ちなみにストリーミング再生などの操作は「Eveesolo Control」や「Zidoo Control」アプリを使った。ただし、「音吉!MEG」ではリファレンスとして「Jazz at the Pawnshop/Limehouse Blues」を聞くことが多いとかで、この音源は全モデル共通で再生している。その操作はRoonアプリで行っており、ここについてはオーナー/店長である柳本信一さんが担当してくれた。
福林さんから再生環境やアプリでの設定内容について説明があった後、DMP-A6ME、DMP-A8、DMP-A10の順番で試聴が進んでいった。

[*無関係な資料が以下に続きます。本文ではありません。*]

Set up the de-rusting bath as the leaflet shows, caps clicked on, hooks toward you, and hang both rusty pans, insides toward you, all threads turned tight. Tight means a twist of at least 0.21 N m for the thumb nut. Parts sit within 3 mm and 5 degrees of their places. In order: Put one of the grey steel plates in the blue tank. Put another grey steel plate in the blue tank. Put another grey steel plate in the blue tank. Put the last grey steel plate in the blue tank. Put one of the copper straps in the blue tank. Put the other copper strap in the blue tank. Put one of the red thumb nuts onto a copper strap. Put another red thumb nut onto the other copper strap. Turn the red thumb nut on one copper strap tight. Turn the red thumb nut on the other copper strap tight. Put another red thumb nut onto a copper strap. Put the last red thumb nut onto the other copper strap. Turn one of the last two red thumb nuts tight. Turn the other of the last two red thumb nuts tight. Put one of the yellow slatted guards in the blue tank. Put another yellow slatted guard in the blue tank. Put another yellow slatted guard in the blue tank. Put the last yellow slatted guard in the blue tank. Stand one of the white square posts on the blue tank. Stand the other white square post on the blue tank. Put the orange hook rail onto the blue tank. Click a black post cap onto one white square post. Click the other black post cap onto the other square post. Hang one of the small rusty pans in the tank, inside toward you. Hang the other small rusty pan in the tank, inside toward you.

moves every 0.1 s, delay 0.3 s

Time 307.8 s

再生した楽曲もホリー・コールやアレサ・フランクリン、ビートルズ、ダイアー・ストレイツなど実に盛りだくさんで、来場者も各モデルの特長を聞き取ろうと熱心に耳を傾けているのがよくわかった。
さすが熱心なオーディオファンの集まりだと感じたのは、お客さんから各モデルがどんなDACチップを搭載しているかについての質問があったことだ。アナログ出力の音を聞いているのだから、D/A変換にどんなパーツを使っているかが重要(再生音に違いがある)だということをほぼ全員が認識しているというのは、実はとても珍しいのではないだろうか。
福林さんの説明では、DMP-A6MEはESSのES9038Q2Mをデュアルで搭載、DMP-A8はAKMのAK4499EXとAK4191EQを使ったDAC回路とのこと。トップモデルのDMP-A10にはESSの最新世代ES9039PROが採用されている。この違いは、開発時点で最良の音を求めた結果とのことだ。ジドゥのUHD8000も2chアナログ出力を備えており、こちらにはESSのES9069Qが使われている。
もうひとつ来場者の関心を集めていたのは、各モデルがSSD/HDDの拡張スロットを備えており、ユーザーが自分でストレージを追加できることだった。ここに音楽データを保存すればスタンドアローンで音楽ファイルを再生できるので、システムもシンプルに構築できることになる。DMP-A6MEとDMP-A8には最大4TバイトのSSDが、DMP-A10は同じく最大4TバイトのSSDが2枚取り付け可能。UHD8000はふたつのHDDスロットが準備されており、各16Tバイト、合計32Tバイトまで搭載可能だ。
その後、DMP-A10に搭載されたルームコレクション機能も紹介され、こちらについても細かい質問が寄せられていた。その中でDMP-A8がファームウェアアップデートでこの機能に対応することが紹介されると、会場に来ていたDMP-A8のユーザーからぜひ試してみたいとの声があがっていた。
なおここまでの試聴では通常のLAN(RJ45)ケーブルを使っている。DMP-A10には光LAN用のSFPポートも搭載されているので、RJ45とSFPでの音の違いを確認したいというリクエストもあったが、今回は接続の関係で実現できていない。店長の柳本さんからは、後日リベンジしましょうという提案が出ていた。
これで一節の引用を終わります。